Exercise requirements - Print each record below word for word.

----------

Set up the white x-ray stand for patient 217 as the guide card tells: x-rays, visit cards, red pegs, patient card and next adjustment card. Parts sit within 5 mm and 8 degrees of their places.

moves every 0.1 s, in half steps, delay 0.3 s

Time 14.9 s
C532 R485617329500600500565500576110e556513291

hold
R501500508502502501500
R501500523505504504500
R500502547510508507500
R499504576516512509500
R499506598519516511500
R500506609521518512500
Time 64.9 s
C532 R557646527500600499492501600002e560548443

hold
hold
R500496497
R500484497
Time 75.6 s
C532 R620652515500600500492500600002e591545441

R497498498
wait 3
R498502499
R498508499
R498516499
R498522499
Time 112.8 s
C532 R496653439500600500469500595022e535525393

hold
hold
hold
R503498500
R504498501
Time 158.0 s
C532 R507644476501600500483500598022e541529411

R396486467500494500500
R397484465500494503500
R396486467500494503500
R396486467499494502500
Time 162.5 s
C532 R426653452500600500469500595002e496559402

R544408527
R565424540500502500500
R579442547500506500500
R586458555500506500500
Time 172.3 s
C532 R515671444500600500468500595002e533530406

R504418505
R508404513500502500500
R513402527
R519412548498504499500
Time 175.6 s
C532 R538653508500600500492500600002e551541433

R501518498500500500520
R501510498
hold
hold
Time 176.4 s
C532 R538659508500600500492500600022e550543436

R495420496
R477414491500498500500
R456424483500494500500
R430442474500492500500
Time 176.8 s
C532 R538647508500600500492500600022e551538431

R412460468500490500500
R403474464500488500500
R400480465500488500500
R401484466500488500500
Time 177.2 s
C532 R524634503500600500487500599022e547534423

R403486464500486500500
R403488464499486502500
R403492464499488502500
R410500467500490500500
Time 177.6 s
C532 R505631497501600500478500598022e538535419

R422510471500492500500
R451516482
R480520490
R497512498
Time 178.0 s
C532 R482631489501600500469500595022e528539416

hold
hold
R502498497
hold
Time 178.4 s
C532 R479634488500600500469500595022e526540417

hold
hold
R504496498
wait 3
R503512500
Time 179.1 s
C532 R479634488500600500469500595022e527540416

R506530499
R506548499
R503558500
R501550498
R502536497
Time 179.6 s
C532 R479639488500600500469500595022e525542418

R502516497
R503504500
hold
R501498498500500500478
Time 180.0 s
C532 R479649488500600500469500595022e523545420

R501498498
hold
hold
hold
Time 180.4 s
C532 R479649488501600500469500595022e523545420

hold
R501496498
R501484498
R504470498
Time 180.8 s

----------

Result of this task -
Set up the white x-ray stand for patient 217 as the guide card tells: x-rays, visit cards, red pegs, patient card and next adjustment card. Parts sit within 5 mm and 8 degrees of their places.

moves every 0.1 s, in half steps, delay 0.3 s

Time 14.9 s
C532 R485617329500600500565500576110e556513291

hold
R501500508502502501500
R501500523505504504500
R500502547510508507500
R499504576516512509500
R499506598519516511500
R500506609521518512500
Time 64.9 s
C532 R557646527500600499492501600002e560548443

hold
hold
R500496497
R500484497
Time 75.6 s
C532 R620652515500600500492500600002e591545441

R497498498
wait 3
R498502499
R498508499
R498516499
R498522499
Time 112.8 s
C532 R496653439500600500469500595022e535525393

hold
hold
hold
R503498500
R504498501
Time 158.0 s
C532 R507644476501600500483500598022e541529411

R396486467500494500500
R397484465500494503500
R396486467500494503500
R396486467499494502500
Time 162.5 s
C532 R426653452500600500469500595002e496559402

R544408527
R565424540500502500500
R579442547500506500500
R586458555500506500500
Time 172.3 s
C532 R515671444500600500468500595002e533530406

R504418505
R508404513500502500500
R513402527
R519412548498504499500
Time 175.6 s
C532 R538653508500600500492500600002e551541433

R501518498500500500520
R501510498
hold
hold
Time 176.4 s
C532 R538659508500600500492500600022e550543436

R495420496
R477414491500498500500
R456424483500494500500
R430442474500492500500
Time 176.8 s
C532 R538647508500600500492500600022e551538431

R412460468500490500500
R403474464500488500500
R400480465500488500500
R401484466500488500500
Time 177.2 s
C532 R524634503500600500487500599022e547534423

R403486464500486500500
R403488464499486502500
R403492464499488502500
R410500467500490500500
Time 177.6 s
C532 R505631497501600500478500598022e538535419

R422510471500492500500
R451516482
R480520490
R497512498
Time 178.0 s
C532 R482631489501600500469500595022e528539416

hold
hold
R502498497
hold
Time 178.4 s
C532 R479634488500600500469500595022e526540417

hold
hold
R504496498
wait 3
R503512500
Time 179.1 s
C532 R479634488500600500469500595022e527540416

R506530499
R506548499
R503558500
R501550498
R502536497
Time 179.6 s
C532 R479639488500600500469500595022e525542418

R502516497
R503504500
hold
R501498498500500500478
Time 180.0 s
C532 R479649488500600500469500595022e523545420

R501498498
hold
hold
hold
Time 180.4 s
C532 R479649488501600500469500595022e523545420

hold
R501496498
R501484498
R504470498
Time 180.8 s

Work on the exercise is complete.